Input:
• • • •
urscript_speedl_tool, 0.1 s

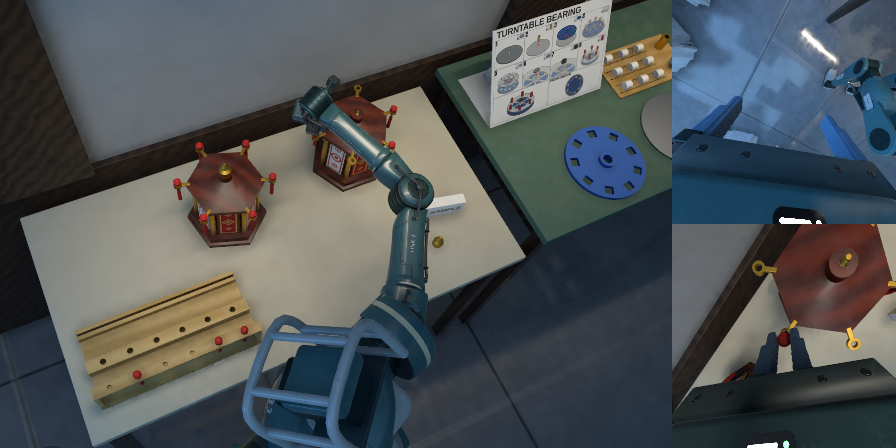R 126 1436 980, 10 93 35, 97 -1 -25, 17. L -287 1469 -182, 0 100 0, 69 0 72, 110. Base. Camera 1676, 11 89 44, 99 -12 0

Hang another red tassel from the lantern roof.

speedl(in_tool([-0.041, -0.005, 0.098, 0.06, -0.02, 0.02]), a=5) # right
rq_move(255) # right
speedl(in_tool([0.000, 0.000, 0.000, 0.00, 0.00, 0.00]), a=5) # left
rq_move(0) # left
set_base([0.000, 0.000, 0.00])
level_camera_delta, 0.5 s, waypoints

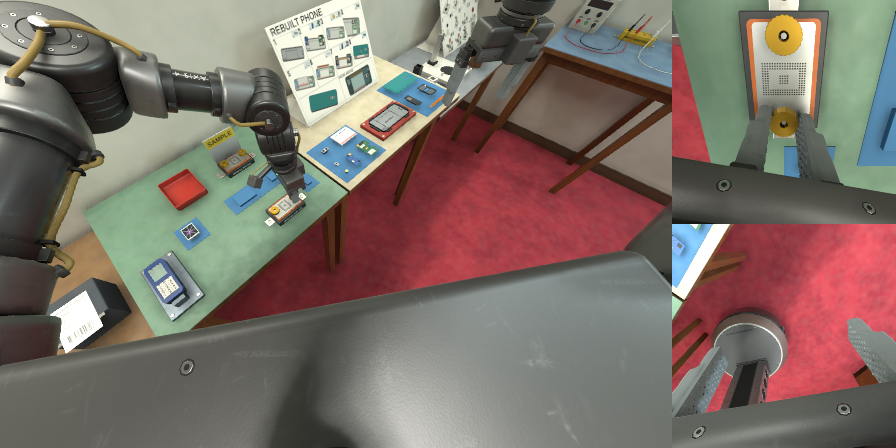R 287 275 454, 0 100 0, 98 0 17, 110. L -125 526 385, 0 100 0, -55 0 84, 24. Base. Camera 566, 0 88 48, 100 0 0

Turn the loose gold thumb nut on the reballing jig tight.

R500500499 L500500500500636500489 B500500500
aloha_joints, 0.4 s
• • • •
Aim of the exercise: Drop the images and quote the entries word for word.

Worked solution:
urscript_speedl_tool, 0.1 s

R 126 1436 980, 10 93 35, 97 -1 -25, 17. L -287 1469 -182, 0 100 0, 69 0 72, 110. Base. Camera 1676, 11 89 44, 99 -12 0

Hang another red tassel from the lantern roof.

speedl(in_tool([-0.041, -0.005, 0.098, 0.06, -0.02, 0.02]), a=5) # right
rq_move(255) # right
speedl(in_tool([0.000, 0.000, 0.000, 0.00, 0.00, 0.00]), a=5) # left
rq_move(0) # left
set_base([0.000, 0.000, 0.00])
level_camera_delta, 0.5 s, waypoints

R 287 275 454, 0 100 0, 98 0 17, 110. L -125 526 385, 0 100 0, -55 0 84, 24. Base. Camera 566, 0 88 48, 100 0 0

Turn the loose gold thumb nut on the reballing jig tight.

R500500499 L500500500500636500489 B500500500
aloha_joints, 0.4 s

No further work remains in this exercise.